You can use an OpenSearch Ingestion pipeline to stream data from Confluent Cloud Kafka clusters to Amazon OpenSearch Service domains and OpenSearch Serverless collections. OpenSearch Ingestion supports both public and private network configurations for the streaming of data from Confluent Cloud Kafka clusters to domains or collections managed by OpenSearch Service or OpenSearch Serverless.

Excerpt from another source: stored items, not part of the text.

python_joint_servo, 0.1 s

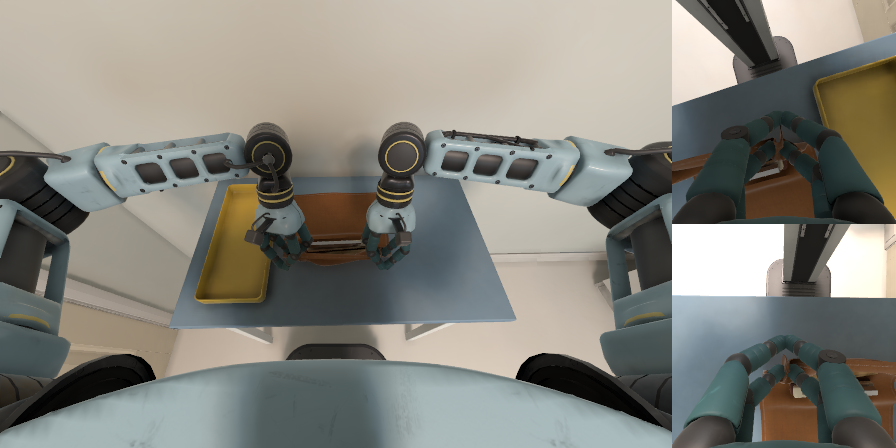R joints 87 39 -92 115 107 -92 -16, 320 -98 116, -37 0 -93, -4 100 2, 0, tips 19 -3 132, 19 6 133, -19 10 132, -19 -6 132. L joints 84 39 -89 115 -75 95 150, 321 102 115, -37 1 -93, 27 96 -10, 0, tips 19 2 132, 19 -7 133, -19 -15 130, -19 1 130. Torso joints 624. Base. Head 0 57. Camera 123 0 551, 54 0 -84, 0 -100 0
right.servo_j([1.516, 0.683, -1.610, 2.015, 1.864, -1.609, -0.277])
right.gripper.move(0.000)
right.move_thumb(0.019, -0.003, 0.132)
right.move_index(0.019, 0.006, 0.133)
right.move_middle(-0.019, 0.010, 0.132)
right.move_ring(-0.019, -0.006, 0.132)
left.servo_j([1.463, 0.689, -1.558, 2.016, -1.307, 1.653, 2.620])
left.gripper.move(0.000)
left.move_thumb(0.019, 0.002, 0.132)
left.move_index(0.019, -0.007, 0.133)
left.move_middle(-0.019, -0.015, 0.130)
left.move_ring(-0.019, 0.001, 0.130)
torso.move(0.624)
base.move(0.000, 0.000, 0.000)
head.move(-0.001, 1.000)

Connectivity to Confluent Cloud public Kafka clusters

You can use OpenSearch Ingestion pipelines to migrate data from a Confluent Cloud Kafka cluster with a public configuration, which means that the domain DNS name can be publicly resolved. To do so, set up an OpenSearch Ingestion pipeline with Confluent Cloud public Kafka cluster as the source and OpenSearch Service or OpenSearch Serverless as the destination. This processes your streaming data from a self-managed source cluster to an Amazon-managed destination domain or collection.

Prerequisites

Before you create your OpenSearch Ingestion pipeline, perform the following steps:

Create a Confluent Cloud Kafka clusters cluster acting as a source. The cluster should contain the data you want to ingest into OpenSearch Service.
Create an OpenSearch Service domain or OpenSearch Serverless collection where you want to migrate data to. For more information, see Creating OpenSearch Service domains and Creating collections.
Set up authentication on your Confluent Cloud Kafka cluster with Amazon Secrets Manager. Enable secrets rotation by following the steps in Rotate Amazon Secrets Manager secrets.
Attach a resource-based policy to your domain or a data access policy to your collection. These access policies allow OpenSearch Ingestion to write data from your self-managed cluster to your domain or collection.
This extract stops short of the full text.